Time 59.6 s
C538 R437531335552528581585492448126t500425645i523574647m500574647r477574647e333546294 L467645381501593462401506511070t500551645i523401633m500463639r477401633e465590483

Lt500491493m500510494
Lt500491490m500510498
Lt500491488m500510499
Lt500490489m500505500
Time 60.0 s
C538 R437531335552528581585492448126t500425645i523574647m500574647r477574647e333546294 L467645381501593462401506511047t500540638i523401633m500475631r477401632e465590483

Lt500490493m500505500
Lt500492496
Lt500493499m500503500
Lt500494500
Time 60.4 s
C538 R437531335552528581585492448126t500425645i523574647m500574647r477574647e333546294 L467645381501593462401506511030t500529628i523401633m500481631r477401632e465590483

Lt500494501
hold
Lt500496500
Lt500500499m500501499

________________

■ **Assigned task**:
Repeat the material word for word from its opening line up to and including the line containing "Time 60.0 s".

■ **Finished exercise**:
Time 59.6 s
C538 R437531335552528581585492448126t500425645i523574647m500574647r477574647e333546294 L467645381501593462401506511070t500551645i523401633m500463639r477401633e465590483

Lt500491493m500510494
Lt500491490m500510498
Lt500491488m500510499
Lt500490489m500505500
Time 60.0 s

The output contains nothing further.